Someone else has figured out what is misinformation and is telling google.




The idea that _anyone_ can reliably enough decree what's misinformation is ludicrous. I acknowledge that there are vast masses of incredibly stupid people that need to pretend that Truth is handed down on clay tablets by God in order to function. We're much better off with the scientific establishment wearing this mantle than, say, religious institutions. And its pointless to try to convince these people that science is an iterative, incremental process that's based in skepticism, not certainty.

But the minority of society that understands and participates in the process of truth-formation (including scientists!) produces a widely disproportionate amount of epistemic value, and society depends on this process for basic functioning.

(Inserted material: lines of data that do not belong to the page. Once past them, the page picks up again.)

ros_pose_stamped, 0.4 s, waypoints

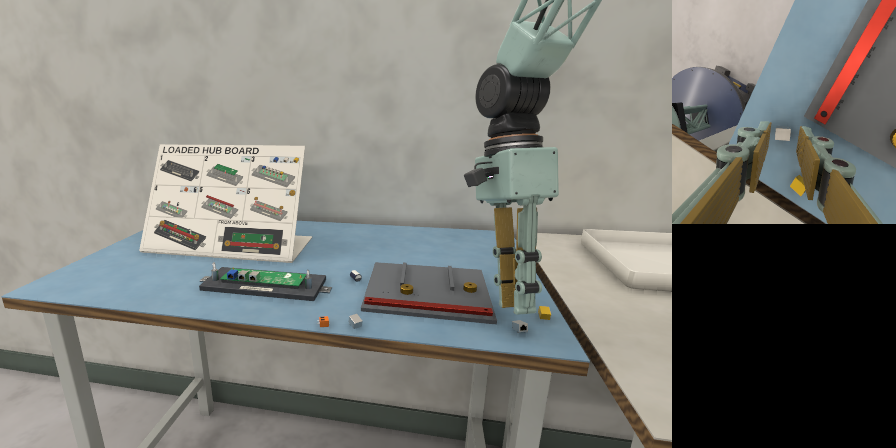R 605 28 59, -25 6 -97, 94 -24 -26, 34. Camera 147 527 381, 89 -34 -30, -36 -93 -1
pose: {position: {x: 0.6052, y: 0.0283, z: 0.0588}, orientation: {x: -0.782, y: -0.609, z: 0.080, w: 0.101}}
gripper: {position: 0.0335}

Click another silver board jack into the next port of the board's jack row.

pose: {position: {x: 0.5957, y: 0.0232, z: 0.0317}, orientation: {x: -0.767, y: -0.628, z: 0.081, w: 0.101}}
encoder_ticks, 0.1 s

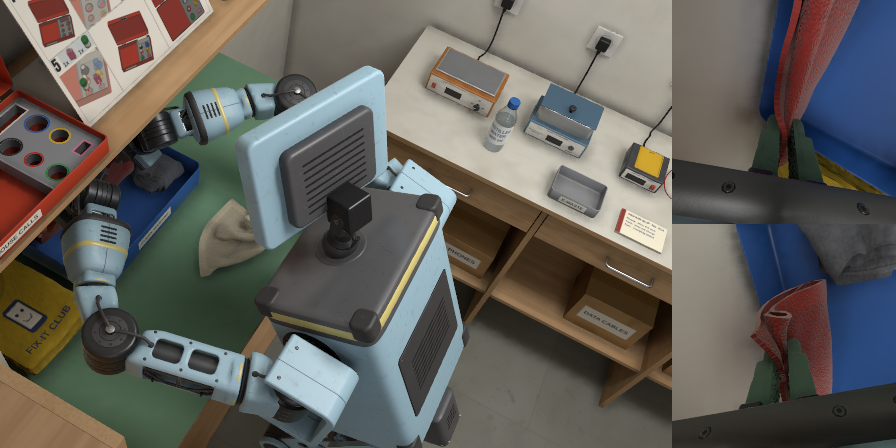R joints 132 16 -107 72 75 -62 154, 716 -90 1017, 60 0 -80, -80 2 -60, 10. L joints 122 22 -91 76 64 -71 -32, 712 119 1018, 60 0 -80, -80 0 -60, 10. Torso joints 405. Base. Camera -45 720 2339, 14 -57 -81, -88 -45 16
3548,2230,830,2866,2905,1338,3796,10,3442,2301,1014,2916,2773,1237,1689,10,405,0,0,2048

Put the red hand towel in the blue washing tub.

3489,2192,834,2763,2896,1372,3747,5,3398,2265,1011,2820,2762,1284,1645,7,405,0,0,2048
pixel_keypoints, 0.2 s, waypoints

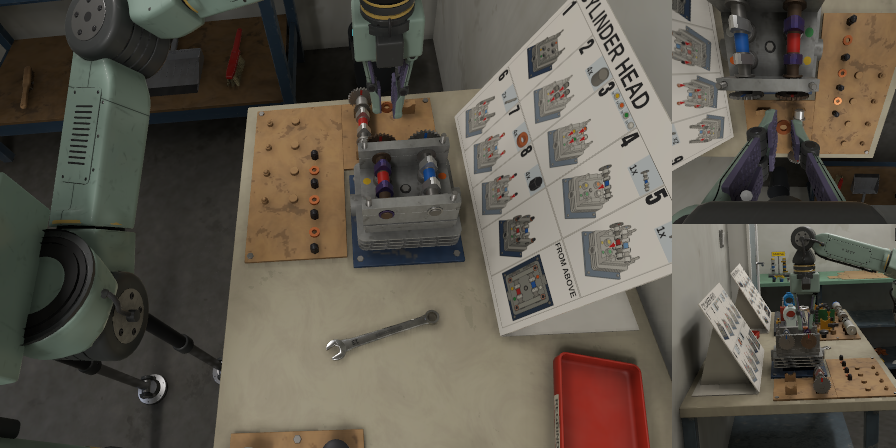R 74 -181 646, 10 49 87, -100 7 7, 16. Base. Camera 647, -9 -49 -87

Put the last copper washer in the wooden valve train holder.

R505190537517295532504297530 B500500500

It's amazing to me that this isn't clear to everyone after the pandemic, of all things. The amount of claims that were banned from social media as "misinformation" that became expert consensus a couple of months later is mind-boggling. Following smart and quantitative people on Twitter was wayyyy more likely to provide you a healthy and safe pandemic experience than following the incoherent and self-contradictory public health recommendations (let alone policy). More important than this "direct-to-consumer" ability to discuss the pandemic is that experts themselves form their opinions through this type of discussion. The notion that there's a "someone else" who has reliably figured out which dissent is out of bounds is laughable.

I'll note again that Google's current policy is limited to fairly simple things, but it's an important Schelling fence being torn down and worthy of commenting on (and pushing back against, if yiu believe the trend is harmful).